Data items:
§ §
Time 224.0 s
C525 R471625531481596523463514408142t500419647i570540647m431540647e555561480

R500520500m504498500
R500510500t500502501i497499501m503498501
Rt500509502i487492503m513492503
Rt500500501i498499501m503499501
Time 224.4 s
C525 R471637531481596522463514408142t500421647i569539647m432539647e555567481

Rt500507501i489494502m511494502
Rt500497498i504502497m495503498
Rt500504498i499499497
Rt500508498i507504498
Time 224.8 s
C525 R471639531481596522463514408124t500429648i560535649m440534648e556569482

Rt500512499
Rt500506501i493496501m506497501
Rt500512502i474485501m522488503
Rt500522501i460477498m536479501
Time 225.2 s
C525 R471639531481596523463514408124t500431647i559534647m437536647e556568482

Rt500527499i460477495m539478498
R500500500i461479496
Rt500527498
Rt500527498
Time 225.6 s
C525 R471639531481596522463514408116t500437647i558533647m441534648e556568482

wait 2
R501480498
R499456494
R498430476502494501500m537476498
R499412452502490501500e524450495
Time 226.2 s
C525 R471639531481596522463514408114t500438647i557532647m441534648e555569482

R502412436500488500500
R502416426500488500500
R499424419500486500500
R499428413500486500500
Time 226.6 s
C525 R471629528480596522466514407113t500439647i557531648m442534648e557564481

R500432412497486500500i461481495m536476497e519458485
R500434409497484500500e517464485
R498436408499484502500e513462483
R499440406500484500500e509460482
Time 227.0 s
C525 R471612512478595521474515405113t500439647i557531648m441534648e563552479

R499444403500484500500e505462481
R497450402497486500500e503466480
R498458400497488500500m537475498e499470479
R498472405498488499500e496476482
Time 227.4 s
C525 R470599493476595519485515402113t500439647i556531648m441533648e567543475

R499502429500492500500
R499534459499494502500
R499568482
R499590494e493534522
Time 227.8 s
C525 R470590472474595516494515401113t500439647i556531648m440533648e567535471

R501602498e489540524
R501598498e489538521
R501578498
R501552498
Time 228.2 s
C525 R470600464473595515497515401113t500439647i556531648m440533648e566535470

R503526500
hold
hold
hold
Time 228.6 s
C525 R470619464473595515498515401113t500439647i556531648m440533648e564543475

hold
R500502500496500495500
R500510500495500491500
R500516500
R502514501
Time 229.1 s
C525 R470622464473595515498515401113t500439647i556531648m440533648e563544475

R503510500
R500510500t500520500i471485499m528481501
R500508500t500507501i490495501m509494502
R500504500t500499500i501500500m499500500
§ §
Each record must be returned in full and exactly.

Time 224.0 s
C525 R471625531481596523463514408142t500419647i570540647m431540647e555561480

R500520500m504498500
R500510500t500502501i497499501m503498501
Rt500509502i487492503m513492503
Rt500500501i498499501m503499501
Time 224.4 s
C525 R471637531481596522463514408142t500421647i569539647m432539647e555567481

Rt500507501i489494502m511494502
Rt500497498i504502497m495503498
Rt500504498i499499497
Rt500508498i507504498
Time 224.8 s
C525 R471639531481596522463514408124t500429648i560535649m440534648e556569482

Rt500512499
Rt500506501i493496501m506497501
Rt500512502i474485501m522488503
Rt500522501i460477498m536479501
Time 225.2 s
C525 R471639531481596523463514408124t500431647i559534647m437536647e556568482

Rt500527499i460477495m539478498
R500500500i461479496
Rt500527498
Rt500527498
Time 225.6 s
C525 R471639531481596522463514408116t500437647i558533647m441534648e556568482

wait 2
R501480498
R499456494
R498430476502494501500m537476498
R499412452502490501500e524450495
Time 226.2 s
C525 R471639531481596522463514408114t500438647i557532647m441534648e555569482

R502412436500488500500
R502416426500488500500
R499424419500486500500
R499428413500486500500
Time 226.6 s
C525 R471629528480596522466514407113t500439647i557531648m442534648e557564481

R500432412497486500500i461481495m536476497e519458485
R500434409497484500500e517464485
R498436408499484502500e513462483
R499440406500484500500e509460482
Time 227.0 s
C525 R471612512478595521474515405113t500439647i557531648m441534648e563552479

R499444403500484500500e505462481
R497450402497486500500e503466480
R498458400497488500500m537475498e499470479
R498472405498488499500e496476482
Time 227.4 s
C525 R470599493476595519485515402113t500439647i556531648m441533648e567543475

R499502429500492500500
R499534459499494502500
R499568482
R499590494e493534522
Time 227.8 s
C525 R470590472474595516494515401113t500439647i556531648m440533648e567535471

R501602498e489540524
R501598498e489538521
R501578498
R501552498
Time 228.2 s
C525 R470600464473595515497515401113t500439647i556531648m440533648e566535470

R503526500
hold
hold
hold
Time 228.6 s
C525 R470619464473595515498515401113t500439647i556531648m440533648e564543475

hold
R500502500496500495500
R500510500495500491500
R500516500
R502514501
Time 229.1 s
C525 R470622464473595515498515401113t500439647i556531648m440533648e563544475

R503510500
R500510500t500520500i471485499m528481501
R500508500t500507501i490495501m509494502
R500504500t500499500i501500500m499500500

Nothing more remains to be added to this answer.